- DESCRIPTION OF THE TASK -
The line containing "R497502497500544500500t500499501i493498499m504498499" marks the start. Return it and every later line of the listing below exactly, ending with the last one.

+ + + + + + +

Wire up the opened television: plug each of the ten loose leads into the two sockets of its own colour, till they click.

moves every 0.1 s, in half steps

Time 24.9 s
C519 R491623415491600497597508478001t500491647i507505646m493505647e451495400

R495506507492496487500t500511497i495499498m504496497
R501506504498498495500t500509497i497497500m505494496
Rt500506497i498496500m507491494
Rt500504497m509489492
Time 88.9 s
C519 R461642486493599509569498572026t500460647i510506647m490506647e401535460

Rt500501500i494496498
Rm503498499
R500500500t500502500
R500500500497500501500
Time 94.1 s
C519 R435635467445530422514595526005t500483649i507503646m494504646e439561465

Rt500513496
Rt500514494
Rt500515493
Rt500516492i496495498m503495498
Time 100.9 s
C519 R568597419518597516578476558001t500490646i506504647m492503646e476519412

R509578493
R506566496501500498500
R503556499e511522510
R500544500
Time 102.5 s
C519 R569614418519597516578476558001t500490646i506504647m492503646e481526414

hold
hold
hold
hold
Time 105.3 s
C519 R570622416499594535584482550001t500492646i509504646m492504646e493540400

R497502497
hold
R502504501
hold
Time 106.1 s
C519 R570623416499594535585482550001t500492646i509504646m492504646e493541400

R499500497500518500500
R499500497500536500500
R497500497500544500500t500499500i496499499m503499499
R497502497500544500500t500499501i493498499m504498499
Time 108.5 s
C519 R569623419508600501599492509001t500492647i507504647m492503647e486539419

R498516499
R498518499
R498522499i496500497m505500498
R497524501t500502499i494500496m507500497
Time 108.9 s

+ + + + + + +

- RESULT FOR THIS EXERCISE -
R497502497500544500500t500499501i493498499m504498499
Time 108.5 s
C519 R569623419508600501599492509001t500492647i507504647m492503647e486539419

R498516499
R498518499
R498522499i496500497m505500498
R497524501t500502499i494500496m507500497
Time 108.9 s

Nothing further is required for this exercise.